OVR is set if x is -2^{47} and y is -1.

The results
obtained for selected values of x_{I} and y_{I} are tabulated
below.

x |
y |
z |
z* |

+37 |
+5 |
+7 |
+2 |

-37 |
+5 |
-8 |
+3 |

+37 |
-5 |
-8 |
-3 |

-37 |
-5 |
+7 |
-2 |

+1 |
+5 |
0 |
+1 |

+1 |
-5 |
-1 |
-4 |

Note also that:-

i)
z_{I}' = quotient, z*_{F}' = remainder when x_{F} is
divided y_{F
}ii) z_{F}' = unrounded quotient when x_{F} is divided by y_{I}.

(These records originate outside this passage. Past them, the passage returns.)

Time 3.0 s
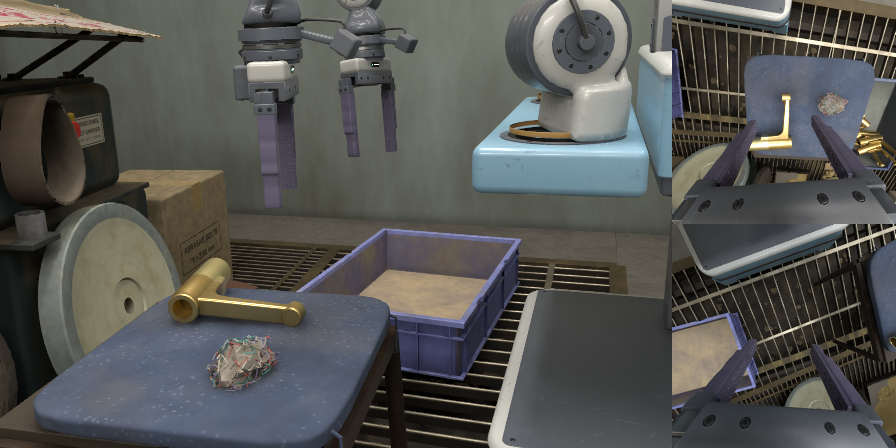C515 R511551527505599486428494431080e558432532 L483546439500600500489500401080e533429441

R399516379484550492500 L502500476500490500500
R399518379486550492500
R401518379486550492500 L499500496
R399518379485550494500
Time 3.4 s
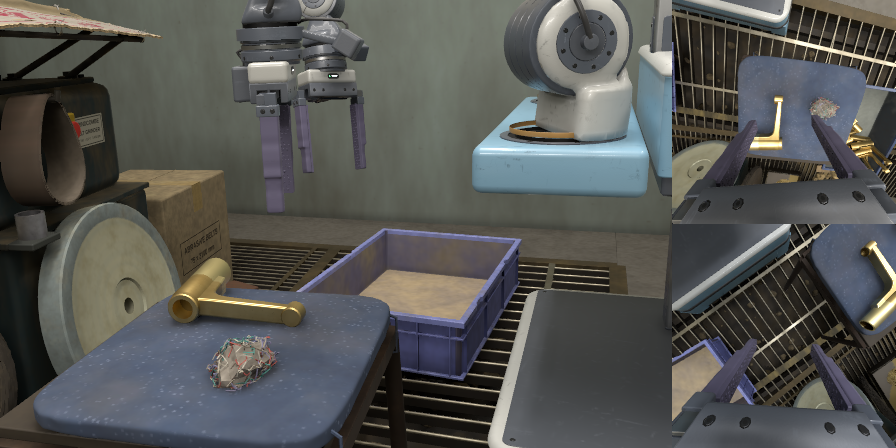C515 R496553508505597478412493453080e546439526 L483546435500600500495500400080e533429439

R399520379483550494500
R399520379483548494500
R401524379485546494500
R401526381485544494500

Although the remainder is such that it can in turn be divided by y to give the non-negative l.s. half of a double-length quotient it is not necessary to do so, since the 42-instruction gives a result in this form.

**Function Number 41 [0100 001]**

(3) z_{I}'
= (x_{I}/y_{I})_{r} or (x_{F}/y_{F})_{r};
-½ ≤
x/y - z_{I}' < ½

(2) As 3-address
but with x_{I}' in place of z_{I}'.

Rounded division of integers. Divide x by y, to produce a rounded integral quotient, writing this into Z or X.

The
rounding is such that if the rounded quotient is subtracted from the true
quotient of x_{I}/y_{I} the difference is numerically less than
½ or equal to -½.**(See below)

** Editors note: This should be “and greater than or equal to -½”

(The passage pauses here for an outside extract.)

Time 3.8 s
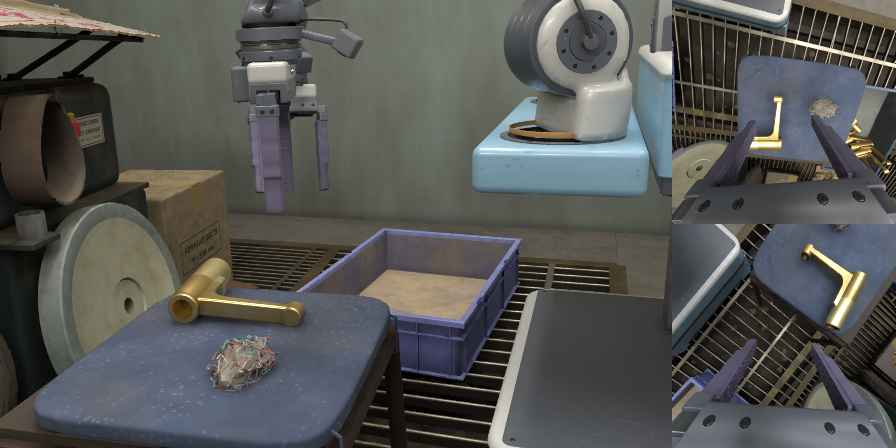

In fact the rounded quotient is the nearest integer to x/y and is the algebraically greater if x/y is an odd multiple of ½.

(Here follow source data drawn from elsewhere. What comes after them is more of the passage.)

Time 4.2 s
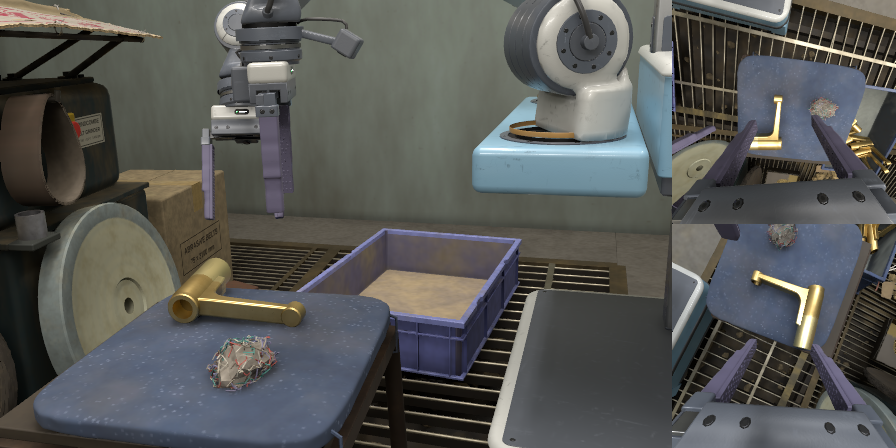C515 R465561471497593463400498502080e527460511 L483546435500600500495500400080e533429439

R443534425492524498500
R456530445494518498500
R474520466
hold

The results of some selected cases are tabulated below.

x_{I}
y_{I}
z_{I}'

+13 +2 +7

-13 +2 -6

+13 -2 -6

-13 -2 +7

+37 +5 +7

-37 +5 -7

OVR is set if x = -2^{47} and y = -1.

**Function Number 42 [0010 010]**

(3) z:_{M}'
= (x_{I}/y_{I})_{r} or (x_{F}/y_{F})_{r};
-½ e
≤
(x/y) - z:_{M}' < ½ e

(2) As 3-address
but with x:_{M}' in place of z:_{M}'.

Division with rounded double-length quotient. Divide x by y to give a mixed-number quotient, writing the signed integral part into Z or X and the non-negative fractional part into Z+1 or X+1. OVR is set if

x_{I} = -2^{47} and y_{I} = -1

(or the fractional interpretations of those words).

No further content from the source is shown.